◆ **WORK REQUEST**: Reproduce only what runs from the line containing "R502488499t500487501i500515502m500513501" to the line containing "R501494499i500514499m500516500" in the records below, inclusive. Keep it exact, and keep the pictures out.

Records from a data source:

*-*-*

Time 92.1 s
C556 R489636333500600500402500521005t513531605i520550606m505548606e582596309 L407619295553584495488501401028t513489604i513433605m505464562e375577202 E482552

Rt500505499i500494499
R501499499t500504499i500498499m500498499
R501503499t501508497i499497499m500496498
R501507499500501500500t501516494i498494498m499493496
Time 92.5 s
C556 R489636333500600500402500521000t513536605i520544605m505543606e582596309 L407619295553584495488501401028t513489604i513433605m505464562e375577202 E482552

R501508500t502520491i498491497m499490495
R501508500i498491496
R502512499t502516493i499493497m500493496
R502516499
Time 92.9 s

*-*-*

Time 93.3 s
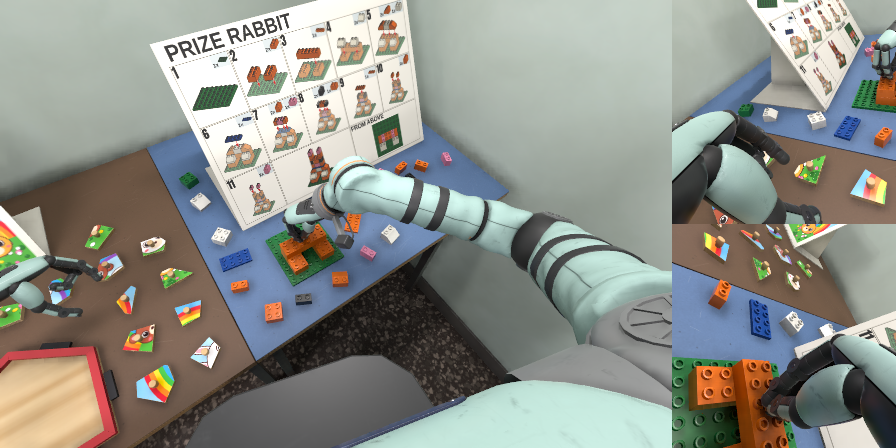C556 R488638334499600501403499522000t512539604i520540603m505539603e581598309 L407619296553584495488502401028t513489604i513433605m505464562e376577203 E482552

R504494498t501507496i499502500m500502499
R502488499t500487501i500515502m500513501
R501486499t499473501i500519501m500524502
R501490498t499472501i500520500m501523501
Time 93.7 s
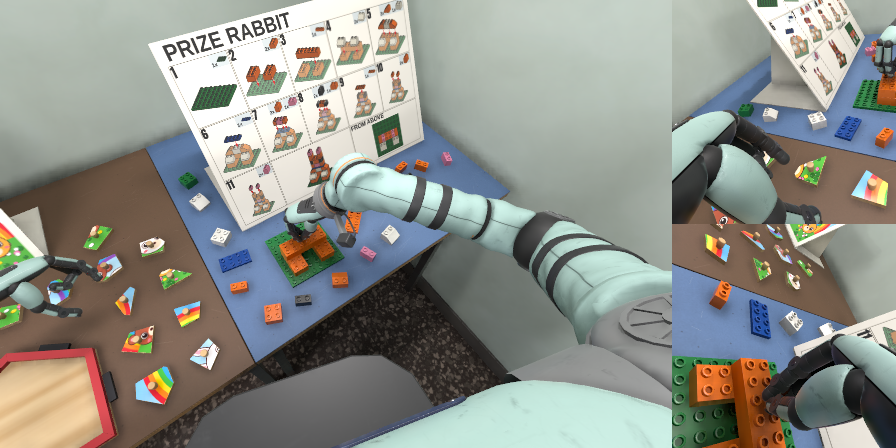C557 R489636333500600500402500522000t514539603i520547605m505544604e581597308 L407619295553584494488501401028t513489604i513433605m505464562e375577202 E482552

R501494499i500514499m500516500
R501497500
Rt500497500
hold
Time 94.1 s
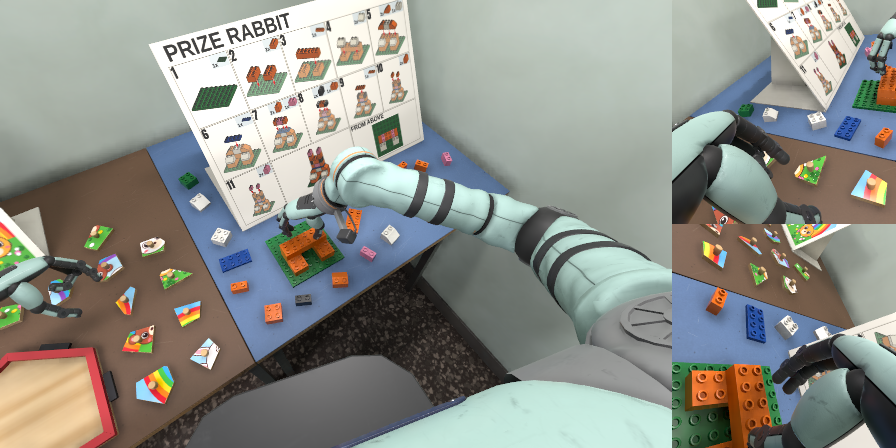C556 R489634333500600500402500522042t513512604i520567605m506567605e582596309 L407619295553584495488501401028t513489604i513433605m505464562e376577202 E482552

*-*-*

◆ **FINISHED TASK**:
R502488499t500487501i500515502m500513501
R501486499t499473501i500519501m500524502
R501490498t499472501i500520500m501523501
Time 93.7 s
C557 R489636333500600500402500522000t514539603i520547605m505544604e581597308 L407619295553584494488501401028t513489604i513433605m505464562e375577202 E482552

R501494499i500514499m500516500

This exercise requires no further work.